When comparing Moai SDK vs Unity 2D, the Slant community recommends Unity 2D for most people. In the question“What are the best 2D game engines?” Unity 2D is ranked 7th while Moai SDK is ranked 19th. The most important reason people chose Unity 2D is:
2D game creation was a major feature request from the Unity community and was added with version 4.3. 2D is provided in both the Pro and Free distribution of Unity.
Specs
Ranked in these QuestionsQuestion Ranking
Pros
Pro Fast
Because it uses Lua + C++.
Pro Gives you total control
You can use your own custom shaders and extend the language with C++. MOAI doesn't give you everything, instead it gives you the tools you need to develop any game you want.
Pro Full source code is available
So it is extendable with C++
Pro Easy-to-use particle engine
Uses a limited subset of Lua
Pro Uses Lua, with LuaJIT where possible
Pro Is used by many pro developers
Moai SDK is used by popular developers including Double Fine for their mobile game, Middle Manager of Justice, and for their Kickstarter hit, Broken Age(formerly, Double Fine Adventure.) It was also used to create the popular mobile game Bubble Ball 2.
This proves that this engine can be used to make fully-featured and fun games.
Pro API interfaces
Has options for development like Hanappe and Rapanui, providing a different way to interact with the engine.
Pro Helpful community
The Moai SDK Forum is active and users will go to great extents to answer queries, post code snippets, beta test, and even purchase and give feedback on each others' games.
Pro Helpful and detailed documentation
Although the Moai SDK is very advanced and uses complicated features, the documentation wiki thoroughly and clearly explains how to use these features, such as the Moai Cloud(a service that provides web services for your game), and multiple ways to build from source.
Pro Built into Unity 4.3+
2D game creation was a major feature request from the Unity community and was added with version 4.3. 2D is provided in both the Pro and Free distribution of Unity.
Pro Integrates with Mecanim
Mecanim brings state machines and blending to 2D bone animation. The state machine editor allows for designers and programmers to visually create a Finite State Machine (FSM) to control when animations should play. Mecanim also allows for blending so an animation can transition smoothly between two states without the need of in between frames made by an animator.

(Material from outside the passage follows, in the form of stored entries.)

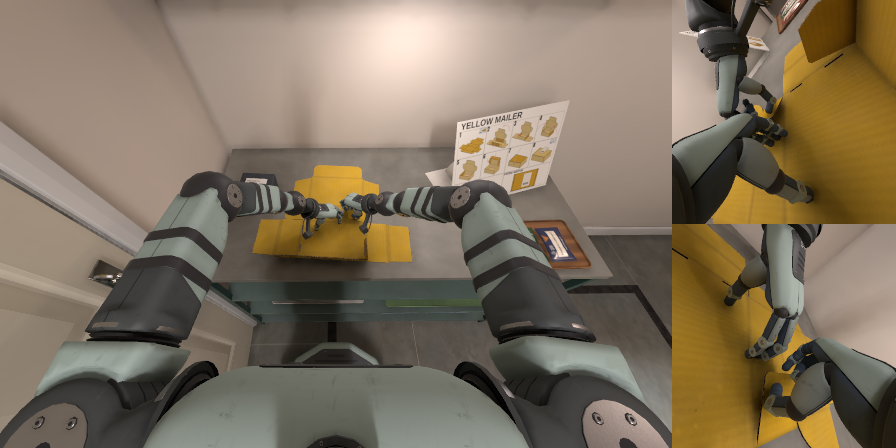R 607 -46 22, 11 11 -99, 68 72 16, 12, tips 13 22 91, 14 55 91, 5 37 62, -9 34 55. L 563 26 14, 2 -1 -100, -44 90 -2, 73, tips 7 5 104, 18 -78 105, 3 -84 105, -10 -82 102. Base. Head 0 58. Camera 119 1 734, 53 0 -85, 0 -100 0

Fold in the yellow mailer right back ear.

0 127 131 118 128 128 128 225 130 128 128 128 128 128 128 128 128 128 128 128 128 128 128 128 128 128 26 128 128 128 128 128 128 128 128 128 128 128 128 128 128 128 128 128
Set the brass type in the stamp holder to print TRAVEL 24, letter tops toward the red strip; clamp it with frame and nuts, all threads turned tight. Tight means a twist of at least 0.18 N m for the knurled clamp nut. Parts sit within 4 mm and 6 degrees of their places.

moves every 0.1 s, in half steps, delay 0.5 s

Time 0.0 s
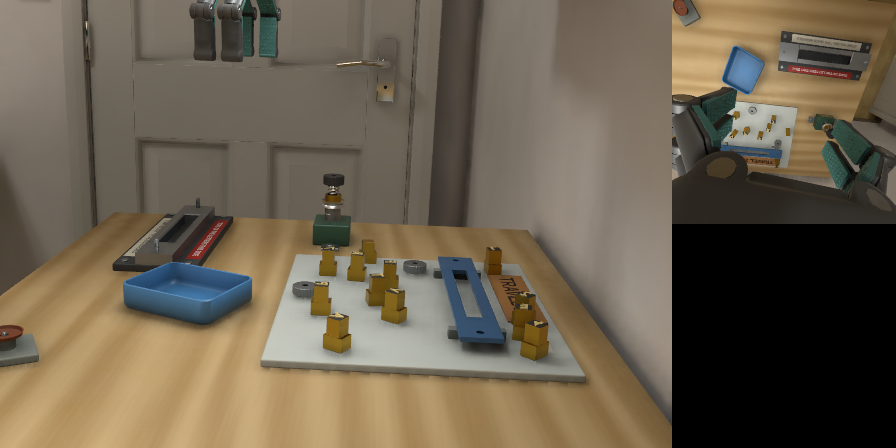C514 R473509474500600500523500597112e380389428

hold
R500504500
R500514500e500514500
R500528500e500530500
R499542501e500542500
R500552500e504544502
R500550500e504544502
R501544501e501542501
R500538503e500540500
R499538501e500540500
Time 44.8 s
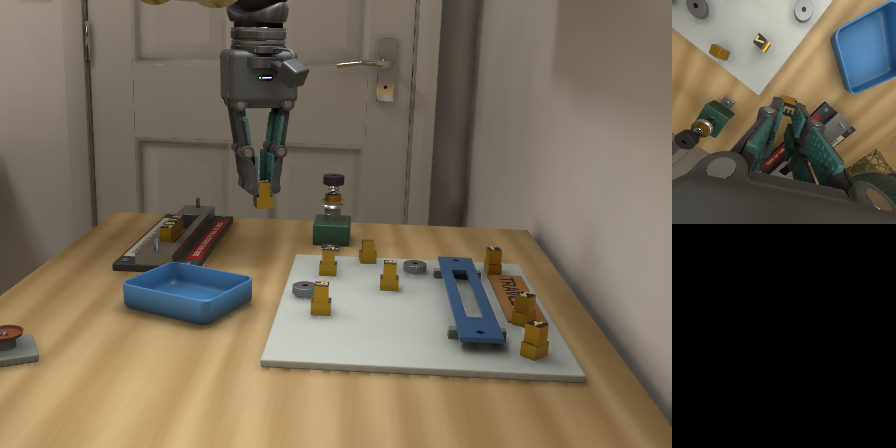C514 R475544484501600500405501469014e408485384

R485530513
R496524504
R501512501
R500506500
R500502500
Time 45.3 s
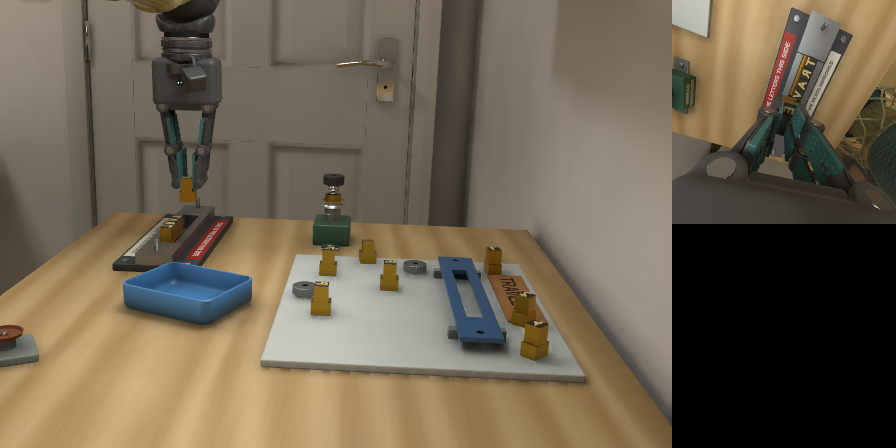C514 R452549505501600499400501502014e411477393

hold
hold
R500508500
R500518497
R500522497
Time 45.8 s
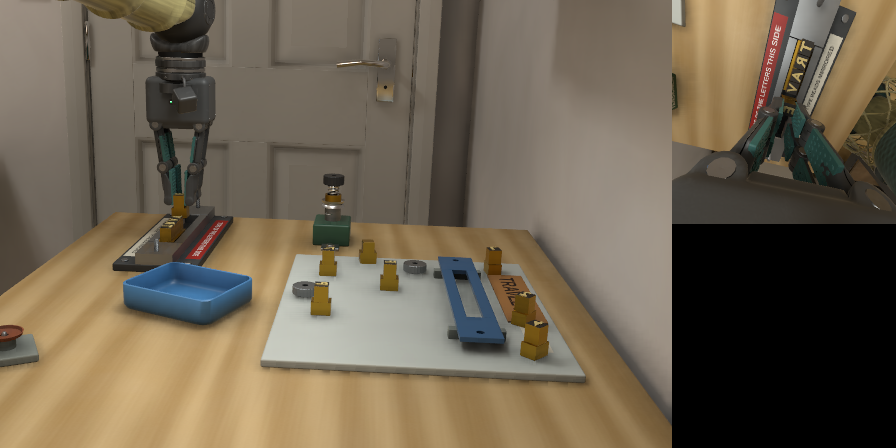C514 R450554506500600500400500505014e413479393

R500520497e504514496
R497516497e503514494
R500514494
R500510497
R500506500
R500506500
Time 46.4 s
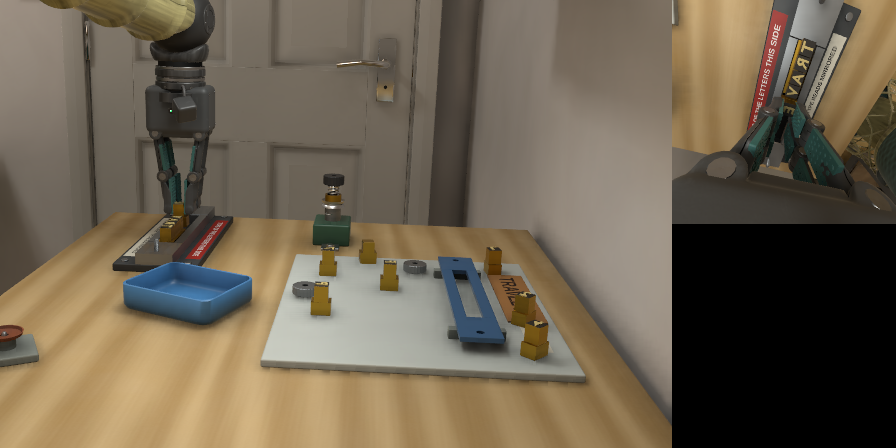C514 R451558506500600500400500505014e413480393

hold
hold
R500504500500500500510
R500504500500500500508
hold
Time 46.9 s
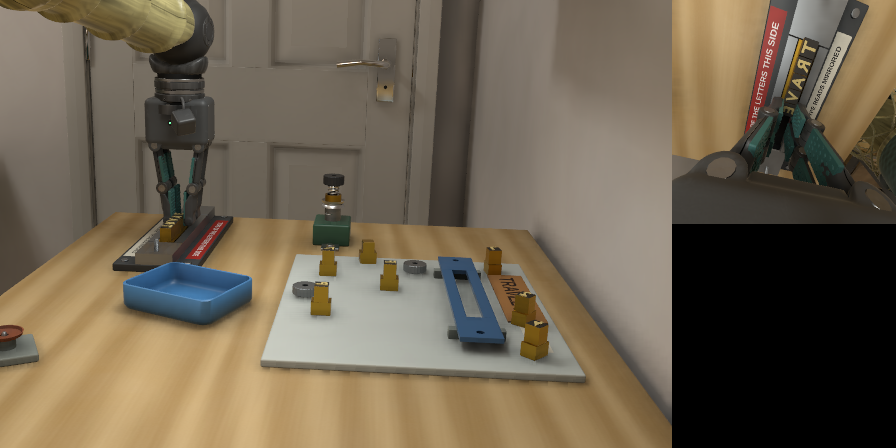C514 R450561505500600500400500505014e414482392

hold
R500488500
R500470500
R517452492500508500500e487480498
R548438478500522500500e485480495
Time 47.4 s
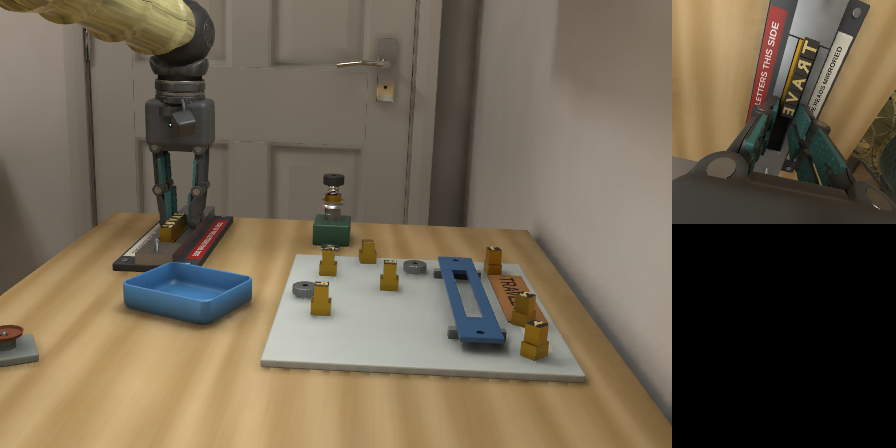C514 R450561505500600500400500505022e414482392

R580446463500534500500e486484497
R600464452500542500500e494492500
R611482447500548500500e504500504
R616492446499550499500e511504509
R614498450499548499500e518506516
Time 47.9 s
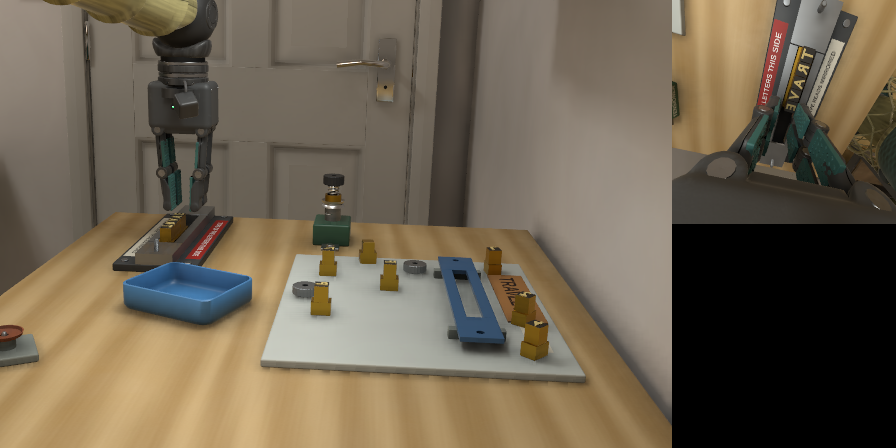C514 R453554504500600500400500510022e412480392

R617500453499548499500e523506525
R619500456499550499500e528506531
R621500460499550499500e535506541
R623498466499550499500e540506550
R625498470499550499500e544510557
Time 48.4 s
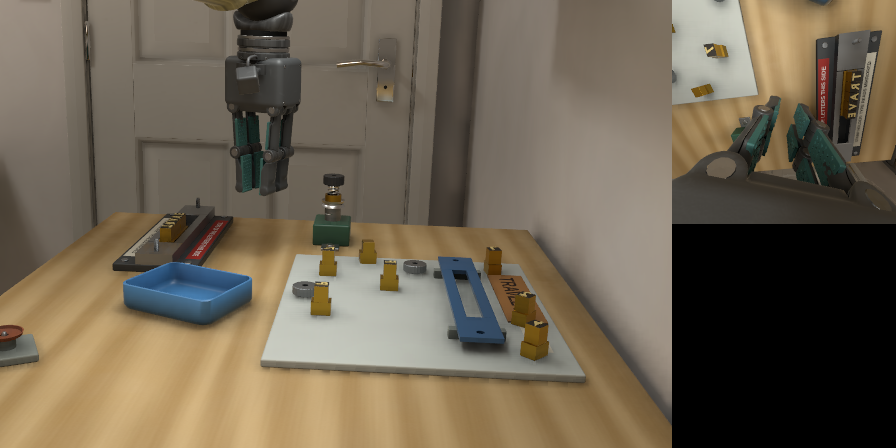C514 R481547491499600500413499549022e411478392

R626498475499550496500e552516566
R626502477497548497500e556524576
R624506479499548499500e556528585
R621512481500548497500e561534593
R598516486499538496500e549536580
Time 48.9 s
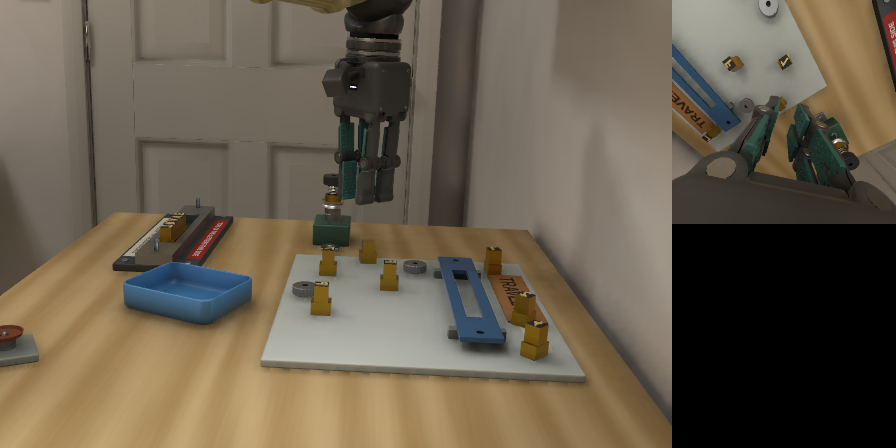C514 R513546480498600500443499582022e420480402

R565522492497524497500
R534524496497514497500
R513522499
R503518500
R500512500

Pro Sprite Sheet and Bone based animation supported
Both types of 2D animation for game development are supported in Unity’s system and can be used interchangeably in the timeline.
Pro Easily change sprites dynamically
Usually used for character customization, programmers can change any sprite in a bone animation at runtime easily by referencing the bone and loading the new sprite from the resources folder.
Cons
Con Not for beginning developers
The Moai SDK has very advanced features which allow it to create powerful games. A drawback from this is that it is not very suitable for beginners.
Con Not necessarily tested or stable
Con Scarce documentation
Since it is a minimalist framework there is not that much documentation, but if you are used to reading API references and source code you are good to go!
Con Development has ceased
The last update was over a year ago. Users should not expect things to still work on future OS versions unless they're ready to fix them yourself.
Con Lacks critical features
- Vertices can't be animated, so you can't have ANY organic feel (like... lungs breathing).
- Parent bone can't be animated without affecting the children. This is especially impeding for organic feel, again.
- No option to show & unshow assets (or it is hidden), like for switching weapon on your character for exemple.
Con Poor script interface for texture atlases
Accessing individual sprites within an atlas texture is possible at runtime, but requires use of the Resources folder subsystem.